#はじめに
先日、 Cordova + React を利用したアプリのリリースを終え、改めて React Native や Native Base も触ってみたのですが、やはり現状ではフォームのバリデーションなどを考えると、パフォーマンスさえ気にしなければ既存の資産を活かしやすいCordova + React の方に軍配が上がる気がします。
しかし、2017年7月の時点ではそれほど日本語でのドキュメントも揃っているわけでは無く、あってもバージョンが古かったりして、制作には苦労しました。

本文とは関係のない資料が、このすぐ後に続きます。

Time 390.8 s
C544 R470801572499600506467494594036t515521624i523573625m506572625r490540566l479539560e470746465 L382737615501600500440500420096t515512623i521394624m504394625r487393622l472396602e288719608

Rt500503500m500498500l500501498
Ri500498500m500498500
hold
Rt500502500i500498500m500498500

そこで、改めて Cordova + React でハイブリッドアプリを制作する方法について、まとめてみたいと思います。
また、Webブラウザ上(React単体)でも完全動作することを目指しています。その為、他のサイトの説明とは若干違うかもしれません。
#前提
- MacOS High Sierra で開発
- 現時点(2018年5月)で最新のXcode と Android Studioをインストール
- node は v9.5.0 (nodebrew 利用)
- パッケージマネージャーは yarn を利用 (
brew install yarn --without-node
)
#必要なツールのインストール
react 部分の準備には create-react-app を使わせてもらいます。あちこちで言及されていると思いますが、非常に便利です。なるべく簡単に作りたいので eject等は行いません。諸事情により cordova のバージョンは v7.1.0です。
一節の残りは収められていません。